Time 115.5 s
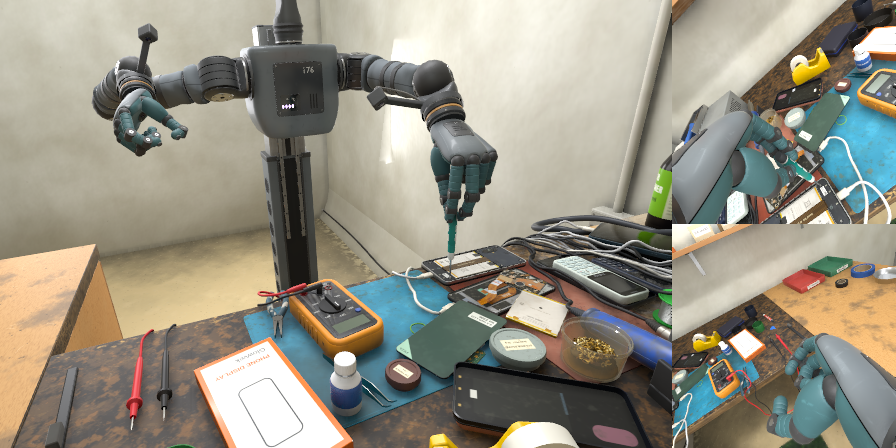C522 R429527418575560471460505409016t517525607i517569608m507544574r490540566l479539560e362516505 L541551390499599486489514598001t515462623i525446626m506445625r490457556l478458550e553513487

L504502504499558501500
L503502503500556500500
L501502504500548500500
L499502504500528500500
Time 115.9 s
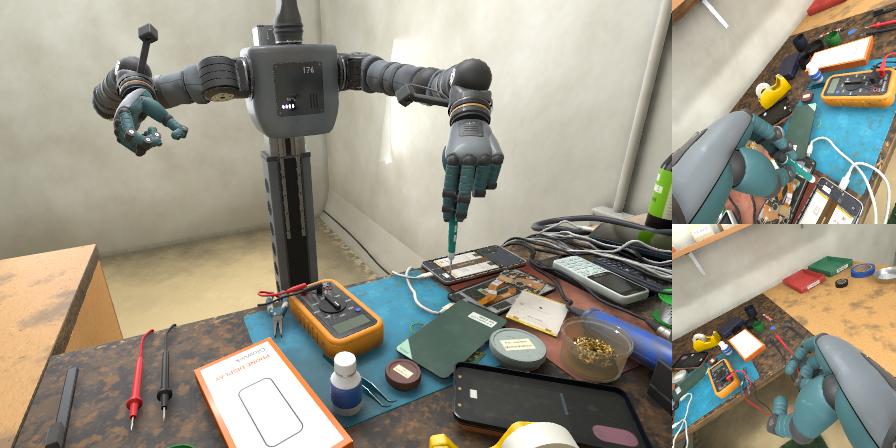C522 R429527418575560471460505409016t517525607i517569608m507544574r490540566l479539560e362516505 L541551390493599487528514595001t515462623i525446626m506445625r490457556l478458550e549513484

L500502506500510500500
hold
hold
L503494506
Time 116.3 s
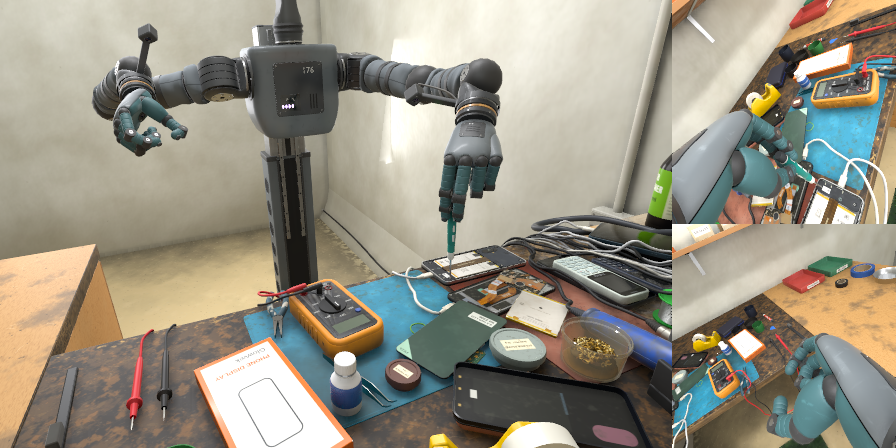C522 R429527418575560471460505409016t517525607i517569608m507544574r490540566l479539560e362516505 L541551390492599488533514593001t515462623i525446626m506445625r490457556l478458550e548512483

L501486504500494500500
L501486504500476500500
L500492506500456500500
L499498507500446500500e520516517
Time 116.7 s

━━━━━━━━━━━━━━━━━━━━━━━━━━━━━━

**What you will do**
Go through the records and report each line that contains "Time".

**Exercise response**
Time 115.5 s
Time 115.9 s
Time 116.3 s
Time 116.7 s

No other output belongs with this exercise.